Here some examples of typical aliasing situations. At the higher optimization levels (-O3 and above) the f95 compiler can generate better code if your program does not contain the aliasing syndromes shown below and you compile with -xalias=no%keyword.

In some cases you will need to compile with -xalias=keyword to insure that the code generate will produce the correct results.

7.6.2.1 Aliasing Through Dummy Arguments and Global Variables

The following example needs to be compiled with -xalias=dummy

parameter (n=100)
integer a(n)
common /qq/z(n)
call sub(a,a,z,n)
...
subroutine sub(a,b,c,n)
integer a(n), b(n)
common /qq/z(n)
a(2:n) = b(1:n-1)
c(2:n) = z(1:n-1)
The compiler must assume that the dummy variables and the common variable may overlap.

7.6.2.2 Aliasing Introduced With Cray Pointers

This example works only when compiled with -xalias=craypointer, which is the default:

parameter (n=20)
integer a(n)
integer v1(*), v2(*)
pointer (p1,v1)
pointer (p2,v2)
p1 = loc(a)
p2 = loc(a)
a = (/ (i,i=1,n) /)
...
v1(2:n) = v2(1:n-1)
The compiler must assume that these locations can overlap.

Here is an example of Cray pointers that do not overlap. In this case, compile with -xalias=no%craypointer for possibly better performance:

parameter (n=10)
integer a(n+n)
integer v1(n), v2(n)
pointer (p1,v1)
pointer (p2,v2)
p1 = loc(a(1))
p2 = loc(a(n+1))
...
v1(:) = v2(:)
The Cray pointers to not point to overlapping memory areas.

7.6.2.3 Aliasing Introduced With Fortran 95 Pointers

Compile the following example with -xalias=ftnpointer

parameter (n=20)
integer, pointer :: a(:)
integer, target :: t(n)
interface
  subroutine sub(a,b,n)
    integer, pointer :: a(:)
    integer, pointer :: b(:)
  end subroutine
end interface

a => t
a = (/ (i, i=1,n) /)
call sub(a,a,n)
....
end
subroutine sub(a,b,n)
 integer, pointer :: a(:)
 real, pointer :: b(:)
 integer i, mold

 forall (i=2:n)
   a(i) = transfer(b(i-1), mold)
The compiler must assume that a and b can overlap.

Note that in this example the compiler must assume that a and b may overlap, even though they point to data of different data types. This is illegal in standard Fortran. The compiler gives a warning if it can detect this situation.

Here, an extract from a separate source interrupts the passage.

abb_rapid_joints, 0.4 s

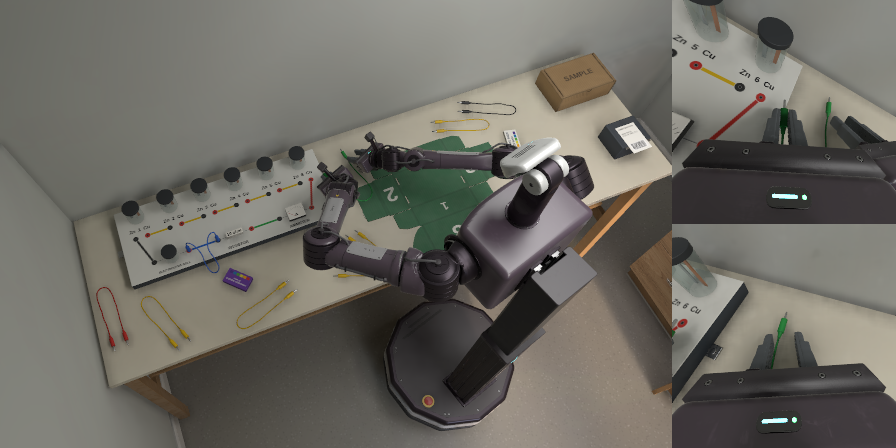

7.6.2.4 Aliasing By Overindexing

Compile the following example with -xalias=overindex

integer a,z
common // a(100),z
z = 1
call sub(a)
print*, z
subroutine sub(x)
  integer x(10)
  x(101) = 2
The compiler may assume that the call to sub may write to z
The program prints 2, and not 1, when compiled with -xalias=overindex

Overindexing appears in many legacy Fortran 77 programs and should be avoided. In many cases the result will be unpredictable. To insure correctness, programs should be compiled and tested with the -C (runtime array bounds checking) option to flag any array subscripting problems.

In general, the overindex flag should only be used with legacy Fortran 77 programs. -xalias=overindex does not apply to array syntax expressions, array sections, WHERE, and FORALL statements.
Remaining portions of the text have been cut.